An imaging technique called 3D multiple gradient echo Dixon-based MRI may be a highly reliable and more sensitive tool for evaluating muscle degeneration in people with Charcot-Marie-Tooth (CMT) disease, a study reports.
This technology enables the mapping and quantification of the proportion of fat within muscles and may have clinical value as an additional imaging tool to help track disease course and evaluate patients’ response to treatments.
The study, “Muscle fat quantification using magnetic resonance imaging: case–control study of Charcot–Marie–Tooth disease patients and volunteers,” was published in the Journal of Cachexia, Sarcopenia and Muscle.
In light of the increasing studies testing potential treatments for CMT and advances in knowledge on the genetic basis of CMT, “an objective and reliable tool for assessing the status of patients including the evaluation of treatment response would be necessary,” the researchers said.
But one common problem is that there is no standardized method to assess muscle degeneration and muscle fat infiltration.

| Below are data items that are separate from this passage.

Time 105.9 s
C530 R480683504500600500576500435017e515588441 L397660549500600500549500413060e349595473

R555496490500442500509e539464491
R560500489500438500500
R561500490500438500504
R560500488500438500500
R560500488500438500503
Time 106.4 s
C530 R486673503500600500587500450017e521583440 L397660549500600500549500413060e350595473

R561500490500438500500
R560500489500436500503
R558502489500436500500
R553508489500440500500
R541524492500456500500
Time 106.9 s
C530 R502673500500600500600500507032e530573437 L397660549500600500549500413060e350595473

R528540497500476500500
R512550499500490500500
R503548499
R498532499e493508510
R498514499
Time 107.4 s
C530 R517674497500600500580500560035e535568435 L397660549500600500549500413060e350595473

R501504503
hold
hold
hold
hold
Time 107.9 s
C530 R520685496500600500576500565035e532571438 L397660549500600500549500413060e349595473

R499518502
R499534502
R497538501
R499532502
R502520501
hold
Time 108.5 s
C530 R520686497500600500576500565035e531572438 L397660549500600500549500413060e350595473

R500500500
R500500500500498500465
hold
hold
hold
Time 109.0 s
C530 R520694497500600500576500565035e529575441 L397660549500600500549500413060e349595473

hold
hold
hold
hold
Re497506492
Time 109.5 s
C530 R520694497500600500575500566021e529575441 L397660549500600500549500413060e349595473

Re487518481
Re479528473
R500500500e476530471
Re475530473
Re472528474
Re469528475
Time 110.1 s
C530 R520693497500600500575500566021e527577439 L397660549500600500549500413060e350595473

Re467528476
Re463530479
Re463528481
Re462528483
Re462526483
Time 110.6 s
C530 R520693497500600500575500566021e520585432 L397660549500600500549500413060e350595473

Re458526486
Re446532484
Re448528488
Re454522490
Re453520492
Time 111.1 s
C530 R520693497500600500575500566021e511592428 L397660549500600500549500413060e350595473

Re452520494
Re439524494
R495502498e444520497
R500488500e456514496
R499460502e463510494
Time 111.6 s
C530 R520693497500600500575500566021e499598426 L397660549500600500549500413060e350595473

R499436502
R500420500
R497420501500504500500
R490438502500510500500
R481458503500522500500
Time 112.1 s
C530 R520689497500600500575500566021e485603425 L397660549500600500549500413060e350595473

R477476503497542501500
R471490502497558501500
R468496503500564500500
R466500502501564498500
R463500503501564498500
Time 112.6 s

The scoring systems that are currently available are limited because of variability in their results, and muscle biopsies are inconvenient for regular use.
A possible alternative is magnetic resonance imaging (MRI), which allows clinicians to determine the degree and distribution of fat infiltration in the muscles, a common feature in CMT that is associated with muscle degeneration.
In this study, the researchers were interested in exploring the use of a particular type of MRI, known as the 3D multiple gradient echo Dixon‐based MRI, to quantify the amount of intramuscular fat in people with CMT.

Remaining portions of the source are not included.